Where I am now
When I lost my mother on March 25, I fell into a state of numbness. As much as I tried to function in this fast-paced world, I couldn’t keep up. I fell further and further behind. I managed to do my job, to my job well, but I feel as though I failed at everything else. By the time I returned home each evening, I had nothing left. I was an empty shell.
When my father passed away unexpectedly on June 27, my strong emotional pillars collapsed, and I realized for the first time in my life what it feels like to be lost.
If it weren’t for the grace and mercy offered by members of my family and select friends, I think I would be stuck in neutral, totally unable to move. I’m an only child, and I always feared the day I would lose my parents. But that day comes to all of us.
I’ve learned the great toil grief takes on writing. Last year at this time I was on the fast track to learning how to get published. The future was bright. But I’ve been stopped in my tracks in a dark tunnel. I can’t see the light at end. Maybe it’s after the bend. Despite my love of and appreciation for my writing groups, I can’t participate. I have nothing to offer.

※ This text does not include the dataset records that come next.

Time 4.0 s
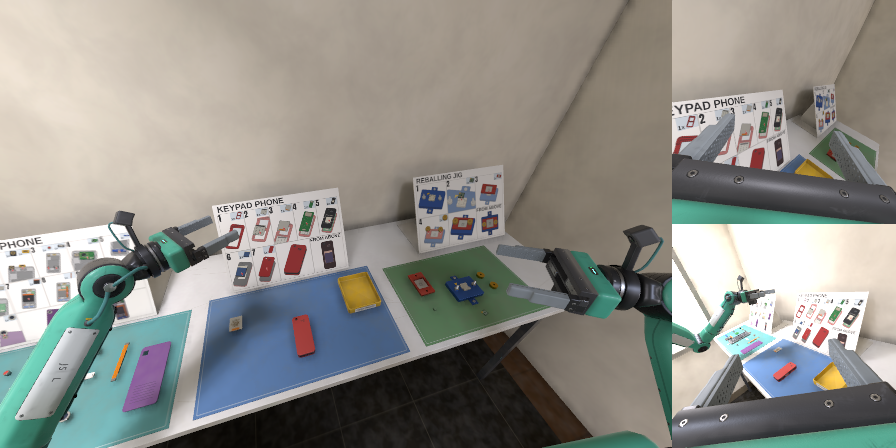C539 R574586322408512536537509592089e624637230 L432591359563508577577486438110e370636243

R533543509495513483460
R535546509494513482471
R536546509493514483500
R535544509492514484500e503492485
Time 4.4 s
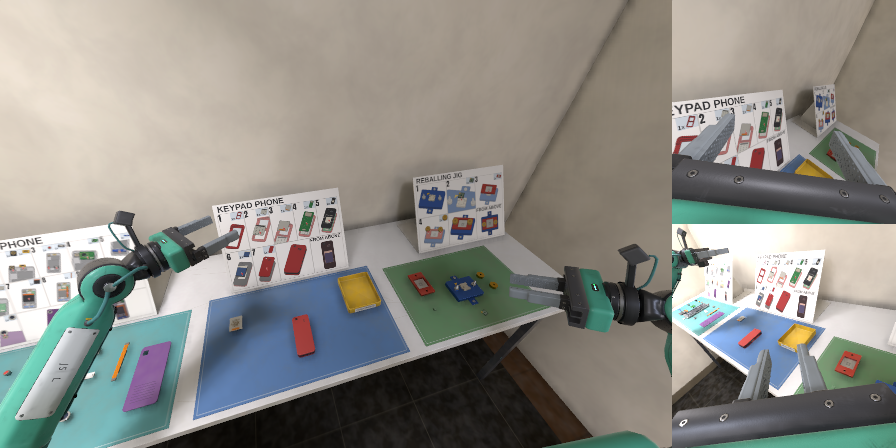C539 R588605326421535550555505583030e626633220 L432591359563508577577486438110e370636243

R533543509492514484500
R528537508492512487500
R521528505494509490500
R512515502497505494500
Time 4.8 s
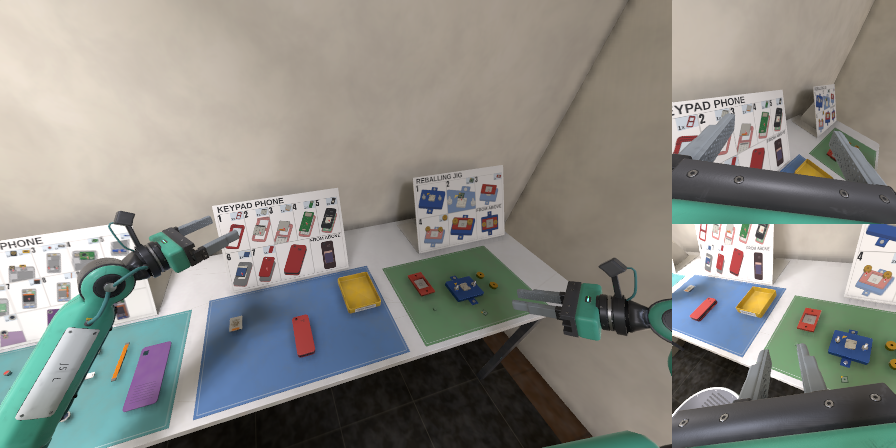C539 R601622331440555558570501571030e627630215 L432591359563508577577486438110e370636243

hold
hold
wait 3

I’ve signed up for the writing conferences. Maybe I’ll serendipitously stumble on what I need.
So instead of writing fiction, I have picked up my guitar and have found a different type of outlet for creative expression—writing lyrics. I consider myself one of the privileged few who is on a first-name basis with a a couple of the very best, award-winning songwriters in Nashville. They have what it takes to pen a hit. I don’t. But That’s not my goal. Sure I know you need a catchy riff, a hook, plenty of imagery, a few metaphors thrown in, and God’s grace shining down on you to make a song-writing dream come true.
But all I really want is to tell the truth—to write what I’m feeling even if I don’t understand it. Even if it’s the worst song in the world. Even if my syllables are a bit off and it only has three chords.

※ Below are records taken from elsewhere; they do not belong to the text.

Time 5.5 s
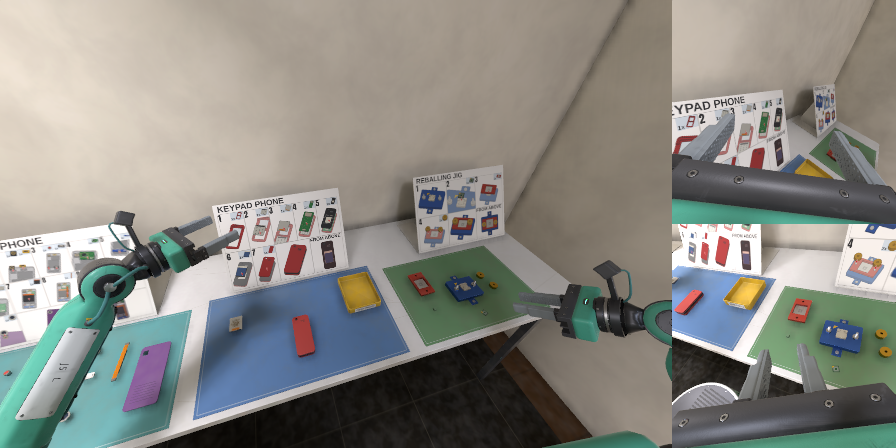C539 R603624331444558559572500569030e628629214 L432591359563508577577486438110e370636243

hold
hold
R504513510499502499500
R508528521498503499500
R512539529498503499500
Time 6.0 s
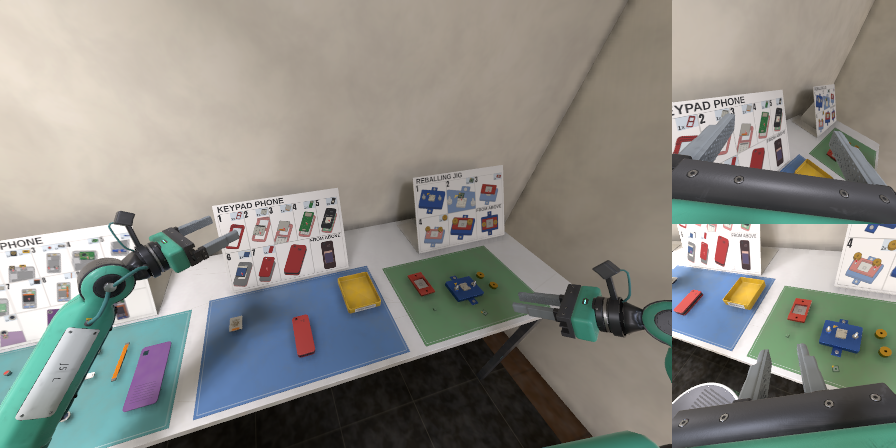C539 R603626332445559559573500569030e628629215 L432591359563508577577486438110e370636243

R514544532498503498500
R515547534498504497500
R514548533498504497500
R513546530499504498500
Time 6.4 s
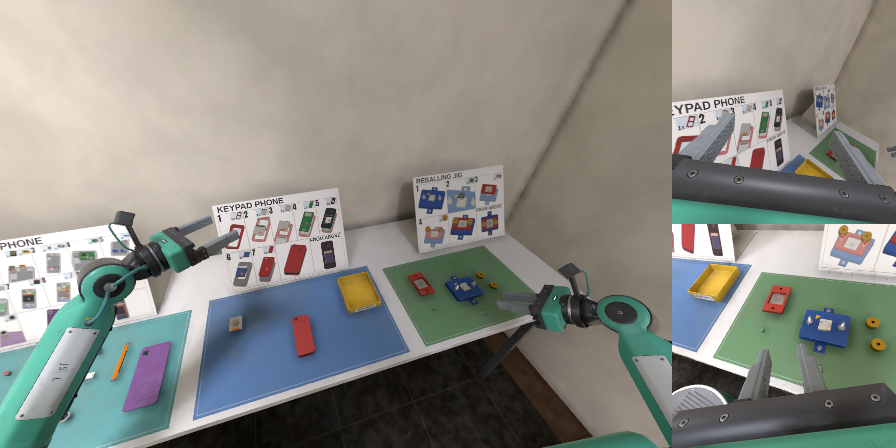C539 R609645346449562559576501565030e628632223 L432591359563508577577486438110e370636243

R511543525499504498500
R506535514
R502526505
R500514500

Lately, I’ve been on a blues kick as you can probably tell from my earlier posts, so a lot of what I have written lately uses a blues-type progression. But what I write is inspired by life itself. Life is unfair. Our dreams are unfaithful. Our plans often fail. But there’s always the chance hope will prevail.
If I could write the ultimate song, I would write it for the people who have taken time to listen to me. I guess that’s what all writers want—a good listener. I guess that’s what all friends need, a good listener who really cares, who never lies, and who always understands.
If could share any tidbit of advice with a reader going through a difficult period, I would strongly suggest finding some outlet of expression. You can’t keep feelings bundled up forever.
What you write, what you paint, what you play doesn’t have to make sense to anybody else as long as what you express is the truth and you give yourself a chance to purge itself of whatever you’ve been holding back.